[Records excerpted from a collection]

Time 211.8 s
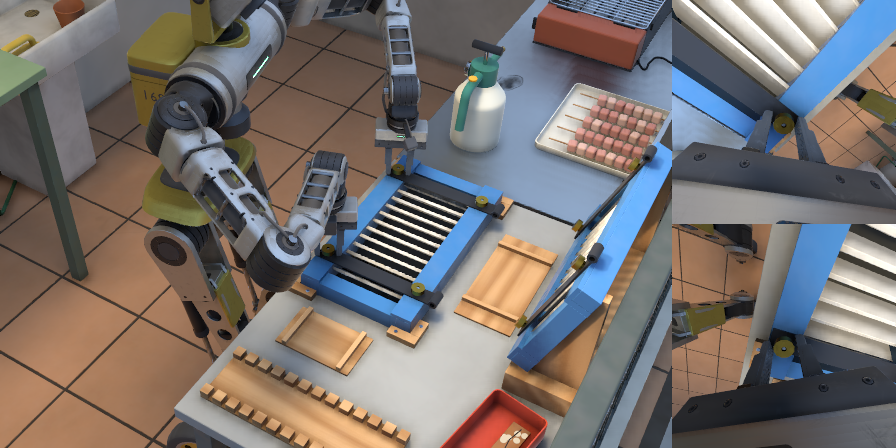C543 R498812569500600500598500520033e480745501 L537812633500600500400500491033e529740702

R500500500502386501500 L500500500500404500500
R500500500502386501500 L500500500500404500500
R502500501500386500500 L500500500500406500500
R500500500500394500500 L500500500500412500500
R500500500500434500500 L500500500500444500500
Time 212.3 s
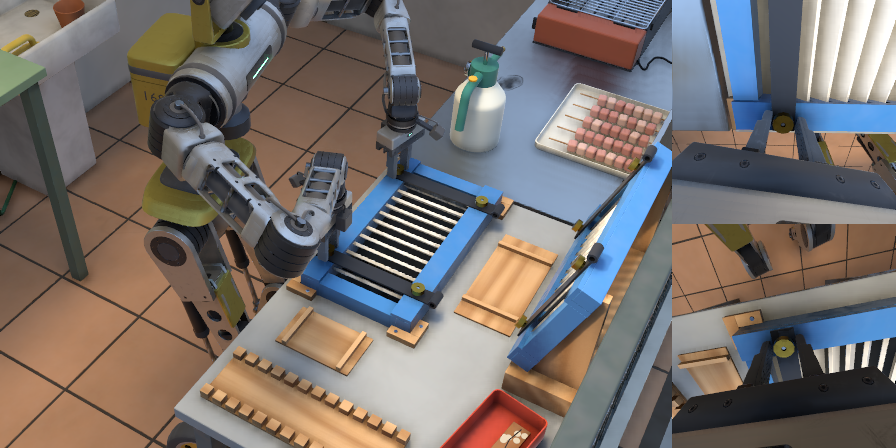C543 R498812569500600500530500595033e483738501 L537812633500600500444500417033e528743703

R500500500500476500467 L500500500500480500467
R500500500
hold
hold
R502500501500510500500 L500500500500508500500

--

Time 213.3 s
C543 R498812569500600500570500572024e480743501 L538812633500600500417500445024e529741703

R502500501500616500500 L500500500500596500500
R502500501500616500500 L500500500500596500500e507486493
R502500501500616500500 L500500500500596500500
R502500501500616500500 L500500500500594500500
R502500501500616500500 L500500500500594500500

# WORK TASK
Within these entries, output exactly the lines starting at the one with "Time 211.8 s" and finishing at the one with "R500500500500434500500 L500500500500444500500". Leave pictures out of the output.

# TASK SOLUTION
Time 211.8 s
C543 R498812569500600500598500520033e480745501 L537812633500600500400500491033e529740702

R500500500502386501500 L500500500500404500500
R500500500502386501500 L500500500500404500500
R502500501500386500500 L500500500500406500500
R500500500500394500500 L500500500500412500500
R500500500500434500500 L500500500500444500500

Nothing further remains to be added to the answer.